ガスクロマトグラフィーは液クロと比べて測定できる分子の制限が多く、そのままでは測定できない分子も結構たくさんあります。
そこで、「誘導体化」といって測定対象の分子構造をいじることで、ガスクロマトグラフィー測定に適した状態にすることができます。
この誘導体化に関して紹介します。
誘導体化でガスクロの欠点を克服
ガスクロマトグラフィーの欠点は
- 沸点が400℃~500℃以下
- 分子量が800~1000以下
- 熱安定性に乏しいものは測定できない
分子量が大きい、極性の高い化合物は沸点が高く、そのままではガスクロによる分析ができません。
こめやん
それでは諦めるしか無いのか?と言われればそうではありません。
誘導体化によってガスクロ測定できるようになる可能性があります。
誘導体化は高沸点化合物に含まれる極性官能基を保護することによって揮発性を上げてガスクロ分析を可能にする方法です。
誘導体化には
- 揮発性を上げる
- 熱安定性を上げる
- 検出感度の増加
- 分離の改善 (固定相への吸着を減らしてテーリング防止)
- 化合物の同定補助 (光学異性体をジアステレオマーに)
などの目的があります。
よく誘導体化される官能基としては、ヒドロキシ基(アルコールやフェノール)、アミノ基、カルボキシル基、アミドなどがあります。
これらの極性官能基は
- シリル化
- アシル化
- アルキル化
などの変換を受けて誘導体化されます。
極性官能基は、活性プロトンを持っていて極性官能基同士で水素結合をします。これによって、分子同士の結びつきが強くなるので、沸点が上昇します。
メタン(CH4)は室温で気体(沸点-164.6℃)ですが、メタノール(CH3OH)は液体(沸点64.7℃)です。アルコールの活性プロトンHをメチル基で置換したジメチルエーテル(-23.6℃)は極性が大きく低下し、沸点も低下します。
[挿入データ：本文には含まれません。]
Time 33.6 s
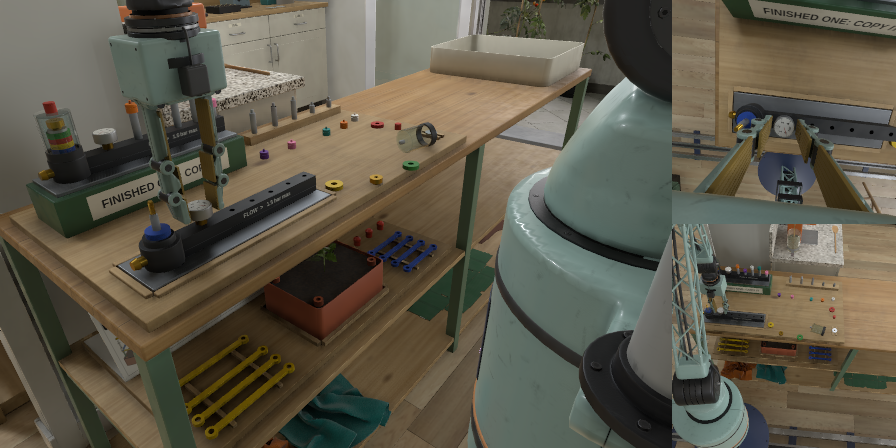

ちなみにメタノールはアルキル化という誘導体を受けてジメチルエーテルという分子に変換したことになります。
こめやん
誘導体化法 | 試薬 | 対象官能基 | 利用される物質 | 利点や欠点 |
シリル化 | TMS | アルコール、フェノール、チオール、アミン、アミド、カルボン酸 | 糖類、ステロイド | 高汎用性、アルコールに適する、酸に弱い、 |
アシル化 | Ac、TFA | アルコール、フェノール、チオール、アミン | 反応性が良い | |
アルキル化 | MeI | アルコール、フェノール、カルボン酸 | 脂質 | 安定性が高い、反応性が低め(長鎖) |
誘導体化の方法
シリル化
ヘテロ原子に対するシリル化は誘導体化方法の中でも主要な方法です。
ヒドロキシ基、アミノ基、カルボキシル基、チオール基などあらゆるヘテロ官能基を修飾できます。
シリル化の中ではTMS化が最も良く利用されます。
アルコールなどの極性官能基をトリメチルシリル化(TMS化)することで極性が低下し、揮発性や熱安定性を向上させられます。また、マススペクトルの解析もしやすくなります。
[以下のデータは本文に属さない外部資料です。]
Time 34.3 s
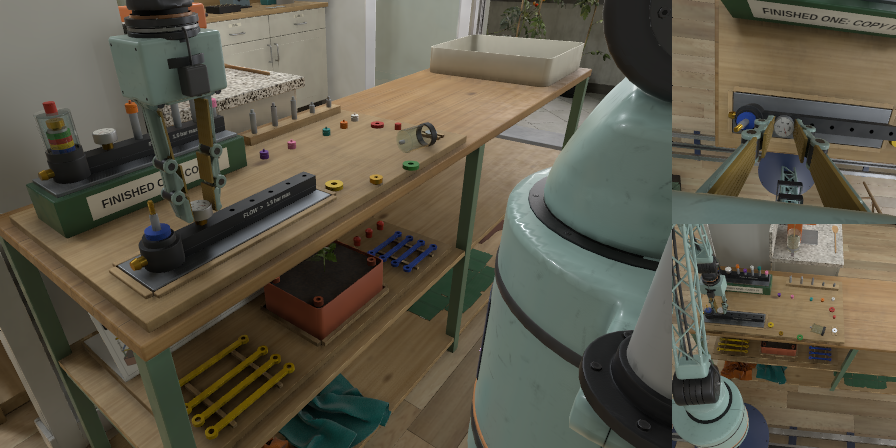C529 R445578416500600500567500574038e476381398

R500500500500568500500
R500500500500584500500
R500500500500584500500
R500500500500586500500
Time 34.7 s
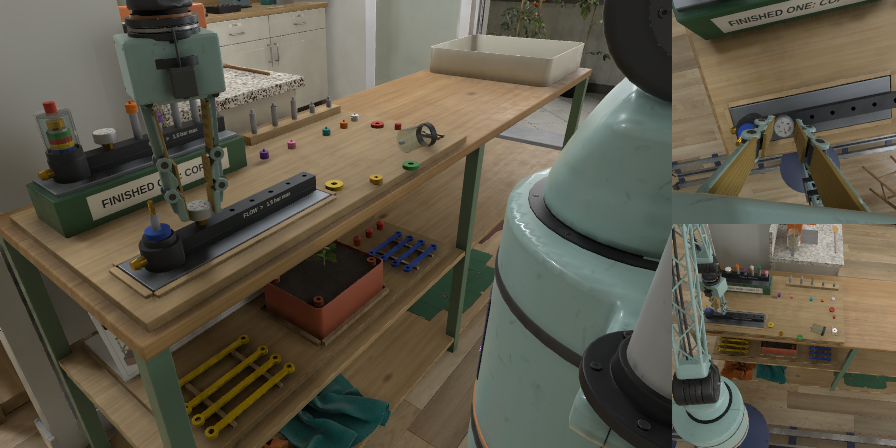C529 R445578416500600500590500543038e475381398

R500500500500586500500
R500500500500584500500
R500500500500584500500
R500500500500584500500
シリル基の欠点は酸性条件に弱いことです。(TBS基はTMSよりも加水分解に対して安定)
TMS化反応は良く研究されていて、試薬の反応性は
TMSIM>BSTFA> BSA > MSTFA > TMSDMA> MSTA >TMCS(TMS-Cl) >HMDSです。
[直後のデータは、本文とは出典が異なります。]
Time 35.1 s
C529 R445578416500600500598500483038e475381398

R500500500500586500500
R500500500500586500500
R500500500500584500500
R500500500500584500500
アルコールのシリル化は進行しやすいですが、アミンはシリル化が反応しにくいです。
アシル化
アルコールやアミンをアシル化すると求核性を低下させて、反応性や極性を低下させて揮発性をあげます。
アシル化には
- アセチル基
- トリフルオロアセチル基 TFA
- ペンタフルオロプロピオニル基 PFP
- ヘプタフルオロプチリル基 HFB
などがあります。
アシル化剤はアミンなどに対しても反応性が高く、誘導体化しやすいメリットがあります。
アシル化の中ではTFAが良く利用されます。フッ素を含むため、感度の低い化合物に対して、ハロゲン検出が得意なECD検出器による感度向上効果が期待できます。
アルキル化
カルボン酸のアルキル化はエステル化とも言われます。
カルボン酸は非常に極性が高いですがエステルにすると沸点が大きく低下します。脂肪酸の分析ではエステル化が使われます。
特にシアゾメタンを利用したメチルエステル化は副反応が少なく、高収率で得られることから多用されます。安全性を考慮するとトリメチルシリルジアゾメタンが有用です。
リノレン酸などの高級脂肪酸は分子量も大きく沸点も高いですが、カルボン酸部位をアルキル化することによって沸点を大きく下げることができます。